Security & Credentials
Tabularis follows a strict security principle: secrets never touch disk in plain text. All passwords, API keys, and passphrases are stored exclusively in your operating system's native keychain. Non-sensitive metadata (hostnames, ports, usernames) is stored in JSON config files.
Keychain Backends
| OS | Keychain | Notes |
|---|---|---|
| macOS | Keychain Access | Managed via the security CLI or Keychain Access app |
| Windows | Credential Manager | Stored under "Generic Credentials" |
| Linux | libsecret (GNOME Keyring / KWallet) | Requires a running secret service (most desktop environments include one) |
Tabularis uses the keyring Rust crate, which abstracts across all three platforms.
What Is Stored Where
In the OS Keychain (encrypted)
| Secret | Keychain key format |
|---|---|
| Database password | {connection_id}:db |
| SSH password | {connection_id}:ssh |
| SSH key passphrase | {connection_id}:ssh_passphrase |
| AI provider API key | ai_key:{provider} |
The keychain service name is tabularis for all entries.
On Disk (plain JSON, non-sensitive)
| File | Content |
|---|---|
connections.json |
Connection profiles: name, host, port, username, driver, SSH profile reference |
ssh_connections.json |
SSH profiles: host, port, username, key file path |
config.json |
App preferences, theme, editor settings |
saved_queries/meta.json |
Saved query metadata |
These files live in the app config directory:
- Linux:
~/.config/dev.tabularis.app - macOS:
~/Library/Application Support/dev.tabularis.app - Windows:
%APPDATA%\dev.tabularis.app
Credential Cache
To avoid hitting the OS keychain on every database operation, Tabularis maintains an in-memory credential cache. The cache uses a simple HashMap protected by a Mutex with four buckets: database passwords, SSH passwords, SSH passphrases, and AI keys.
Key behaviors:
- Read-through: on cache miss, the keychain is queried and the result is cached (including misses, stored as
Absentto prevent repeated lookups). - Write-through: when you save a password, both the keychain and the cache are updated atomically.
- Invalidation: when you delete a connection, the corresponding cache entry and keychain entry are both removed.

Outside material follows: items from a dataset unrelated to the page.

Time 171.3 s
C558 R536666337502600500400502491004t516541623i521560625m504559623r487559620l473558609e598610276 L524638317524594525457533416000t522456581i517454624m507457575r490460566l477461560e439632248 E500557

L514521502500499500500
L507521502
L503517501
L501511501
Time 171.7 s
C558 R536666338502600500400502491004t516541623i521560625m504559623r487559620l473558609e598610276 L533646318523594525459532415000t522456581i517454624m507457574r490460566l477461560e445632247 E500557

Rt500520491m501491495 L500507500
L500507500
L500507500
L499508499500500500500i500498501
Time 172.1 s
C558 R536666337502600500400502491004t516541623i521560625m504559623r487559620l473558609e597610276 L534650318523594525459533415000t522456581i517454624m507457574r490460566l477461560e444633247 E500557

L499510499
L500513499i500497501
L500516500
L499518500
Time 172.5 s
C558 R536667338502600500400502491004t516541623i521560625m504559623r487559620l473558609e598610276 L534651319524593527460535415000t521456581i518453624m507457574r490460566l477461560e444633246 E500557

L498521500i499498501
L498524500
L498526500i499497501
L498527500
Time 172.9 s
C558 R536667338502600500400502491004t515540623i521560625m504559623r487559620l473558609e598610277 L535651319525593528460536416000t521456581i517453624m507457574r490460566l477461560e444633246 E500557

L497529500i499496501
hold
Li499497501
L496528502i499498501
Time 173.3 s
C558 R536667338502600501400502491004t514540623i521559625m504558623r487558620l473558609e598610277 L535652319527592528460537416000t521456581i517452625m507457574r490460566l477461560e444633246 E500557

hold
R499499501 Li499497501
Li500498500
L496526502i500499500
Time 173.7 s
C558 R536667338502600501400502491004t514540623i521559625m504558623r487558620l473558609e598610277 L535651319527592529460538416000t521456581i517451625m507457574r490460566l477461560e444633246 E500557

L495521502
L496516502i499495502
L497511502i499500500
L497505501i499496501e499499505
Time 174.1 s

- The cache lives only in process memory — it is never written to disk and is cleared when Tabularis exits.
"Save in Keychain" Toggle
When creating or editing a connection, the Save in keychain checkbox controls persistence:
- Checked — the password is stored in the OS keychain and loaded automatically on next launch.

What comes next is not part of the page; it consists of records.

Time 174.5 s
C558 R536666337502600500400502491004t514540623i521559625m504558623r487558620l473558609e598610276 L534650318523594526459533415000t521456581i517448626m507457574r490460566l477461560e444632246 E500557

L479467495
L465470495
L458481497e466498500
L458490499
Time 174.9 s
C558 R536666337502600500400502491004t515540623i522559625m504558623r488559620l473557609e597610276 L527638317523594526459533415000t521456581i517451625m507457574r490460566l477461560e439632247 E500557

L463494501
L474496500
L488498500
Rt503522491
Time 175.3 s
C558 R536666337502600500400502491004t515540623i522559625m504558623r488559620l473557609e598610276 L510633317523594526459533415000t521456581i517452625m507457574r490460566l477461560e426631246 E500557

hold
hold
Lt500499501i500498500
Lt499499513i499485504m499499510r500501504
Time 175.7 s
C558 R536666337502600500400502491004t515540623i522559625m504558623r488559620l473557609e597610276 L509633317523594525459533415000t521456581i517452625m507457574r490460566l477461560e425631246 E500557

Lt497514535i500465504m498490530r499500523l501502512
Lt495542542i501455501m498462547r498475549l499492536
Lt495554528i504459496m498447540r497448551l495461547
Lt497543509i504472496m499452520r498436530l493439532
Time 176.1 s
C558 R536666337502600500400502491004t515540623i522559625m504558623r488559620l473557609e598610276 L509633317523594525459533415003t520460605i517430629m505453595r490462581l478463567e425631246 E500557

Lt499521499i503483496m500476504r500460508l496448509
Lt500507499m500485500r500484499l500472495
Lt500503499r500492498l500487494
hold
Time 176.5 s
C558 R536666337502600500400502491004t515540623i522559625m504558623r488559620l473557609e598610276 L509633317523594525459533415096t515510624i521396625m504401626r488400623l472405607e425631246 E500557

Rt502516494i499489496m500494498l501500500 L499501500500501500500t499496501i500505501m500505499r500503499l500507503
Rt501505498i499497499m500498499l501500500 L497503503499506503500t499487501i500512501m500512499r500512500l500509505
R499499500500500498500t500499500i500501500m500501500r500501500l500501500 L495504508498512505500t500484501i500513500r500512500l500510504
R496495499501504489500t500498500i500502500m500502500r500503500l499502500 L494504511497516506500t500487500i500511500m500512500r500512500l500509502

- Unchecked — the password is held in the in-memory cache for the current session only. After you quit Tabularis, the password is gone.
This applies to database passwords, SSH passwords, and SSH key passphrases.

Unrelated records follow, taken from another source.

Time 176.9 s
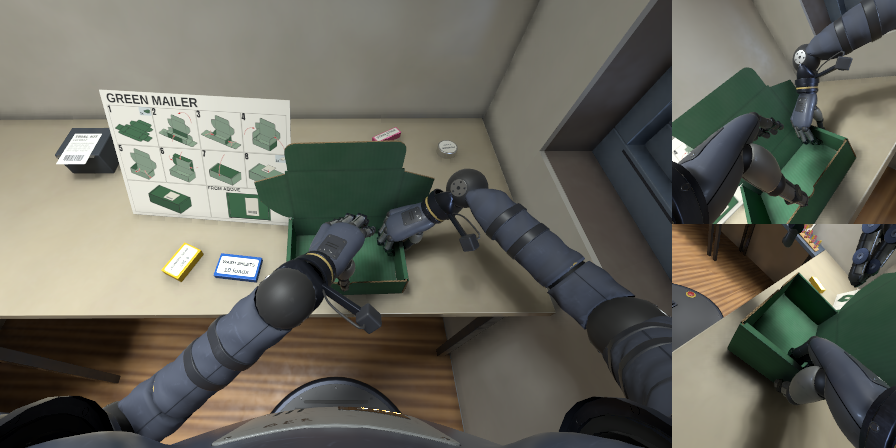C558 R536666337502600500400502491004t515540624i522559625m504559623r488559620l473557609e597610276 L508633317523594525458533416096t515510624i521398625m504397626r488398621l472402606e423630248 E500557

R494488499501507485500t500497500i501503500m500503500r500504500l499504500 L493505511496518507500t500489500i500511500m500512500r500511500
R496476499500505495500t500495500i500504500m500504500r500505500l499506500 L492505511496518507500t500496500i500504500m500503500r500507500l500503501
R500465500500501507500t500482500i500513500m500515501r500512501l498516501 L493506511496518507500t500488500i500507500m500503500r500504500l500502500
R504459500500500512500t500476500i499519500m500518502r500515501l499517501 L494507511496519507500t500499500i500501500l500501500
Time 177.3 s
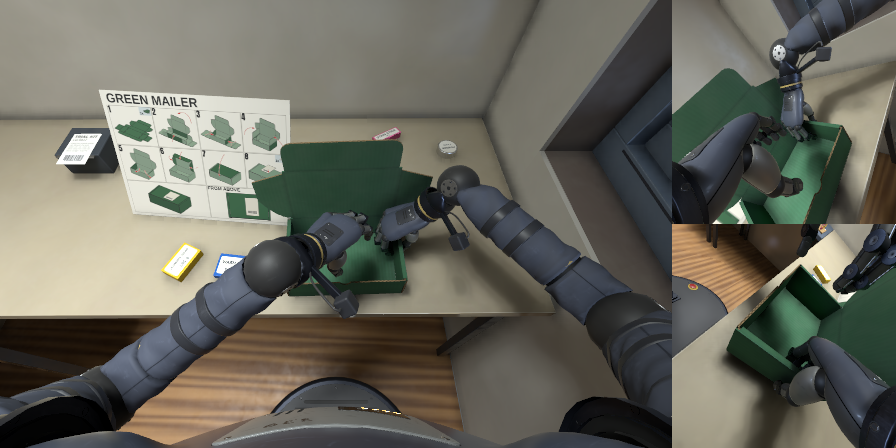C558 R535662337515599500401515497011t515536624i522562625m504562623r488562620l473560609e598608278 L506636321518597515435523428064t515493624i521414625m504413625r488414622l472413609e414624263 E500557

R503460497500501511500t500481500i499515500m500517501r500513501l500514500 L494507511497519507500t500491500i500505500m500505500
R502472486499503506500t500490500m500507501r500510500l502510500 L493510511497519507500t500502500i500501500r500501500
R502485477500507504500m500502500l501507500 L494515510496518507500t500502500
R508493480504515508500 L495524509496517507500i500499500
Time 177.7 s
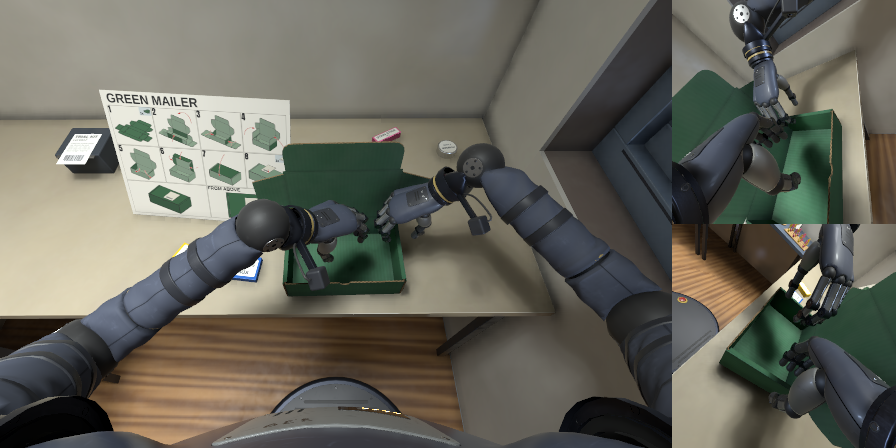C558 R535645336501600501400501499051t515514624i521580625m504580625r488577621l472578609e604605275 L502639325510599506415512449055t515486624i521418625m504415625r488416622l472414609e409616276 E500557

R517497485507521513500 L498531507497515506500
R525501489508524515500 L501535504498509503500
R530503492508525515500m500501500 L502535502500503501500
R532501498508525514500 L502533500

Inspecting Keychain Entries
macOS
security find-generic-password -s "tabularis" -a "<connection_id>:db" -w
Linux (secret-tool)
secret-tool lookup service tabularis username "<connection_id>:db"
Windows
Open Credential Manager → Windows Credentials and search for entries with tabularis in the service name.
Deleting Credentials
When you delete a connection in Tabularis, the associated keychain entries are automatically removed. To manually clean up orphaned entries, use the OS-specific commands above to find and delete them.
AI API Keys
AI provider keys (OpenAI, Anthropic, OpenRouter, Ollama) follow the same keychain pattern. The key format is ai_key:<provider>, where provider is one of openai, anthropic, openrouter, custom-openai. Ollama runs locally and typically does not require an API key.
Re-enter an API key from Settings → AI if it stops working — the old keychain entry is overwritten in place.
Read-Only Mode
For an additional layer of protection, enable Read-Only Mode on any connection. Tabularis parses the SQL AST before execution and blocks INSERT, UPDATE, DELETE, DROP, TRUNCATE, CREATE, and ALTER statements at the client level. See Connection Management for details.